Over 150 years ago, the link between water polluted by human waste and cholera was made by epidemiologist John Snow. A few years before, Ignaz Semmelweis made the case – later accepted to be correct – that unwashed obstetrician’s hands killed new mothers by causing sepsis.

Yet here we are in 2018, and still one in nine people do not have clean water close to home and a staggering 2.3 billion people do not have a decent toilet.

One third of schools do not have water or toilets, meaning children become dehydrated during the day and have to use school grounds for a toilet – creating a dangerously unhygienic environment. In the one third of healthcare facilities without clean water, patients are put at high risk of infection as it is impossible to keep wards clean.

1/3 schools do not have water or toilets, meaning children become dehydrated during the day and have to use school grounds for a toilet – creating a dangerously unhygienic environment.

One child dies every two minutes from dirty water and poor sanitation

The consequences of this shocking situation are grave – one child dies every two minutes from diarrhoea caused by dirty water and lack of sanitation, the World Bank estimates that, in 2015 alone, a lack of sanitation cost the global economy $230 billion and women waste hours of their lives daily walking to fetch water that is – even then – often unsafe.

Why does this situation continue? There are some technical challenges to water engineers – the growing impact of climate change on providing sustainable service being one such challenge but, in general, the difficulties are not logistical but political.

Decision-makers do not see sanitation problems

Too often the water and sanitation is hidden in areas less frequented by those politicians and decision makers with the power to make the change, such as remote rural locations or chaotic illegal slums.
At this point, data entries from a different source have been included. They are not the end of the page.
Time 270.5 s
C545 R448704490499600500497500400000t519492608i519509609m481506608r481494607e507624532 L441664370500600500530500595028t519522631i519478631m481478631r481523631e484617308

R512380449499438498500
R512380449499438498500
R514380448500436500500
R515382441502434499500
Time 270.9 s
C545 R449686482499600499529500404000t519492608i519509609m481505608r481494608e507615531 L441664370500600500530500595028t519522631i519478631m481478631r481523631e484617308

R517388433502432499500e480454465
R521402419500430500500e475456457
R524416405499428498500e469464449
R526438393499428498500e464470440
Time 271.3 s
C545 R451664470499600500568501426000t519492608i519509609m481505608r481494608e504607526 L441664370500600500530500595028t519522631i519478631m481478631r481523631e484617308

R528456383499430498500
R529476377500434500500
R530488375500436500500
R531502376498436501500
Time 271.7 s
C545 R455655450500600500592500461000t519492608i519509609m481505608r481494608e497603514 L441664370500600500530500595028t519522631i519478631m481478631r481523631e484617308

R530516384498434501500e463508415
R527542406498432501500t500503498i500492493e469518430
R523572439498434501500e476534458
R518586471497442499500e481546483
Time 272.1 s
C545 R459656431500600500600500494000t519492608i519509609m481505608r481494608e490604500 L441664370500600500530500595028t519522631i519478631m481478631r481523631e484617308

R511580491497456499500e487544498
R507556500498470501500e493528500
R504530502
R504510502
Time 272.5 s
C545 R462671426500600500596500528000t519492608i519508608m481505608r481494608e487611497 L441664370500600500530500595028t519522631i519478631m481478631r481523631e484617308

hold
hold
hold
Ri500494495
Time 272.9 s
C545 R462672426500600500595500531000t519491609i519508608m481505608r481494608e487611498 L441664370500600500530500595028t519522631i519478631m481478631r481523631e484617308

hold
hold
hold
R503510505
While access to water and sanitation are both human rights, the breach of these rights is too often accepted as ‘the way that it has always been’. The determination to end the crisis lacks urgency.

Few politicians seem to want their legacy to be a commemorative plaque outside a sewage works or community toilet block – despite the fact that prioritising these areas would transform the health, wellbeing and prospects of communities.

One notable exception is Indian Prime Minister, Modi, who has pledged that everyone in his country will have a toilet by the end of 2019 – a monumental challenge given that around half its population in 2014 did not have one.

photo credit: WaterAid


Ending the crisis by 2030

In 2015, the international community, led by the United Nations, promised that, by 2030, everyone, everywhere would have safe water and toilets – but recent reports show that on current progress the deadline will be missed. The need is urgent for everyone – governments, businesses, financial institutions, as well as development organisations like WaterAid, to ditch business as usual and step up to the challenge of ending the water and sanitation crisis in this generation.